By Abby Rapoport

On a drizzly, gray November day, the First Federated Church in Des Moines looked particularly formidable. The mega-church is a gigantic brick building, a converted high school that dominates the block. Its lack of aesthetic appeal didn’t deter the crowds. By the time approximately 3,000 people had filed in and taken their seats in the pews, the anticipation was palpable. The politics soon began.

Everyone was there for the “Family Forum,” a debate between GOP presidential candidates vying to win the critical Iowa caucuses on Jan. 3. But this debate would be less about issues than about religious and moral beliefs, and the candidates’ personal stories of faith. On the sanctuary stage was a long table with a cornucopia of pumpkins and vines—like a Last Supper table if the apostles had gone to Hobby Lobby. In the background hung pale yellow banners, completing the autumnal effect. Outside were signs advertising the event’s moderator, Frank Luntz, a Republican pollster who’s developed an audience among the Fox News-watching set. Of the Republican candidates, only Jon Huntsman and Mitt Romney—the two Mormons in the field—weren’t making appearances. The rest were competing for the support and endorsement of the group organizing this spectacle: The Family Leader.
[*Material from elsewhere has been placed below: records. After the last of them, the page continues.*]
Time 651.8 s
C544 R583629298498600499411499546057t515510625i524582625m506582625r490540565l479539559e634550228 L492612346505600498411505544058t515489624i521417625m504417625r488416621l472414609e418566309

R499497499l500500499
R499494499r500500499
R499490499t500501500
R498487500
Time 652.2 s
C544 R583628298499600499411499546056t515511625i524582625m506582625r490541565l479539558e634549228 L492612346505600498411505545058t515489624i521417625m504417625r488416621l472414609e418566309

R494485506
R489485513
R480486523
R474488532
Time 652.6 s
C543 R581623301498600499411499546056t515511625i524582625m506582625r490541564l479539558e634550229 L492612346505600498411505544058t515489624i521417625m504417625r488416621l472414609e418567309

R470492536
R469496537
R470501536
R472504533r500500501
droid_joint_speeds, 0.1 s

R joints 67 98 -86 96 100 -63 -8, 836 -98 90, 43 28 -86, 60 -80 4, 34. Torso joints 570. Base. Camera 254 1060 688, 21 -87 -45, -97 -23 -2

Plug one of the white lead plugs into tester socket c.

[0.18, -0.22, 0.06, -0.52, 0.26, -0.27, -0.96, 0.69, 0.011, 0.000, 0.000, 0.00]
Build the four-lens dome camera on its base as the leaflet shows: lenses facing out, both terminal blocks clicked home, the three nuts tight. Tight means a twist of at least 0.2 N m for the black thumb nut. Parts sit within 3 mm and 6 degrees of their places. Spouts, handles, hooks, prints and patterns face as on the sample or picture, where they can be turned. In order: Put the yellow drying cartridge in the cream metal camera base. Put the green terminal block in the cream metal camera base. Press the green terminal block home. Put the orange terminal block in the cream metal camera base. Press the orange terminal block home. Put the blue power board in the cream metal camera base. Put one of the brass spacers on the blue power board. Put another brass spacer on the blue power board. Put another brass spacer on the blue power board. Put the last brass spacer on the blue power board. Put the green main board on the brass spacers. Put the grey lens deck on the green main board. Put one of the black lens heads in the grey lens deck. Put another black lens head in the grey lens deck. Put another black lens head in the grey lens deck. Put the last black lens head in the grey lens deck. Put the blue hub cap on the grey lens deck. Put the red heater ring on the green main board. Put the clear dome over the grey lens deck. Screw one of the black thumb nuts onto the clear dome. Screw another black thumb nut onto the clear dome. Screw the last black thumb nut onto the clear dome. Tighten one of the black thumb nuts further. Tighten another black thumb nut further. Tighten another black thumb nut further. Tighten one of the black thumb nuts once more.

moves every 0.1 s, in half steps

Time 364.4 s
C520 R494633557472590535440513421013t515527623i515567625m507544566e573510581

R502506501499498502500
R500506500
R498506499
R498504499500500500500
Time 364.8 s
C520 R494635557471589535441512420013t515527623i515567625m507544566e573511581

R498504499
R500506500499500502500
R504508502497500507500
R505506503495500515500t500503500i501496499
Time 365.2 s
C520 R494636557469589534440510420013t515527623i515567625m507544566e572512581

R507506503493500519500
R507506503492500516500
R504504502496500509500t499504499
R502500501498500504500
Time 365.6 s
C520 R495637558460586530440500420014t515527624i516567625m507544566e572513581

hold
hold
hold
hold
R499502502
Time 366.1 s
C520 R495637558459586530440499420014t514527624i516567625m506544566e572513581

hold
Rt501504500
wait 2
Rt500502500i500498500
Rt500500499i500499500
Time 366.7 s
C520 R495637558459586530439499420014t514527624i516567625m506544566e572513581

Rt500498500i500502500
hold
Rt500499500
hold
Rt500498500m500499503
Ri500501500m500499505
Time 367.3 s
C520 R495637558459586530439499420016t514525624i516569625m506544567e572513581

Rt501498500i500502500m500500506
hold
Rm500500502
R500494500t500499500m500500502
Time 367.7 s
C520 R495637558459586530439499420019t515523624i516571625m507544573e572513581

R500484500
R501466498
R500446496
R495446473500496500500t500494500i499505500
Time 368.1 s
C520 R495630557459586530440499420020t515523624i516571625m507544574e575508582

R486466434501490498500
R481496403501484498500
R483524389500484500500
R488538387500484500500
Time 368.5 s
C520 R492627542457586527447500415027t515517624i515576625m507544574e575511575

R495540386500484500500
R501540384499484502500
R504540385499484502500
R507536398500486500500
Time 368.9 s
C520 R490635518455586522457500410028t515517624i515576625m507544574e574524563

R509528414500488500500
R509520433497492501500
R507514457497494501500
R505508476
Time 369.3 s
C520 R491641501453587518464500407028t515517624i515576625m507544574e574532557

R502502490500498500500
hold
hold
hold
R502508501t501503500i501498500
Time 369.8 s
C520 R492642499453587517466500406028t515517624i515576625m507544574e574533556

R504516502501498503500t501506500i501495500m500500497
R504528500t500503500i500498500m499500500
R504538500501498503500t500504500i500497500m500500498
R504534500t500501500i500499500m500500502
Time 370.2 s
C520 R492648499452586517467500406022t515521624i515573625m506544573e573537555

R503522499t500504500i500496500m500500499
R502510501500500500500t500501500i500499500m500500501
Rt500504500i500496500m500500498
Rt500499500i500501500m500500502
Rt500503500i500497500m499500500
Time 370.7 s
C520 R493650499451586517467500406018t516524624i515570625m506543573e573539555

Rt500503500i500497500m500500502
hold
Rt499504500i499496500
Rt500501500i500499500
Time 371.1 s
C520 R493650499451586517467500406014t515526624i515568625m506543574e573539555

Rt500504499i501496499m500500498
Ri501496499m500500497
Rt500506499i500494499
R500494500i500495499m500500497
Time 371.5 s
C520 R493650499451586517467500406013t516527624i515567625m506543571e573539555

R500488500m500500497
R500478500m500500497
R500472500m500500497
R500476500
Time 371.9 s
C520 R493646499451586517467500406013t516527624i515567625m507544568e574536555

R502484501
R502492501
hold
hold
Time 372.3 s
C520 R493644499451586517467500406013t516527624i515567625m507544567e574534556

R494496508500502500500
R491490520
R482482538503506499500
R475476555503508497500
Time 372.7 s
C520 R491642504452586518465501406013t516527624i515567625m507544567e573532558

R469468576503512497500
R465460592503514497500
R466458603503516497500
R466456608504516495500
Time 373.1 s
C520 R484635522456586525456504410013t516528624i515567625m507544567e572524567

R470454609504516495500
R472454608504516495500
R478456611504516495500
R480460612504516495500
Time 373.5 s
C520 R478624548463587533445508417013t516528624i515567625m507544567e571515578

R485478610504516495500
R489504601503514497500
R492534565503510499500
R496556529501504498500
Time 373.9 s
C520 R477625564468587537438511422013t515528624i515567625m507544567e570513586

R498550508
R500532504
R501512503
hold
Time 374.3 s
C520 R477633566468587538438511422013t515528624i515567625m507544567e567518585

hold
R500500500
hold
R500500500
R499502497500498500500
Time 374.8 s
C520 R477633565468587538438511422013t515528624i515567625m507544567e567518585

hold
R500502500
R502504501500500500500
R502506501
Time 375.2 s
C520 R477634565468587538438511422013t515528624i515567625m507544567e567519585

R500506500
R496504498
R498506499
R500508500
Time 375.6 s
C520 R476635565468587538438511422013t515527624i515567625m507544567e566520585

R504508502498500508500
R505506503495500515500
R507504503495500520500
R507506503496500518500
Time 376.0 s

A powerhouse in right-wing Iowa politics, The Family Leader made national headlines earlier this year when the organization asked presidential candidates to sign its “marriage vow,” promising to define marriage as between a man and woman, and to support a marriage amendment to the U.S. Constitution. Romney refused to sign. He objected to a section of the document that appeared to argue that slavery was preferable to the current number of unwed African-American mothers. The comparison didn’t invite positive press.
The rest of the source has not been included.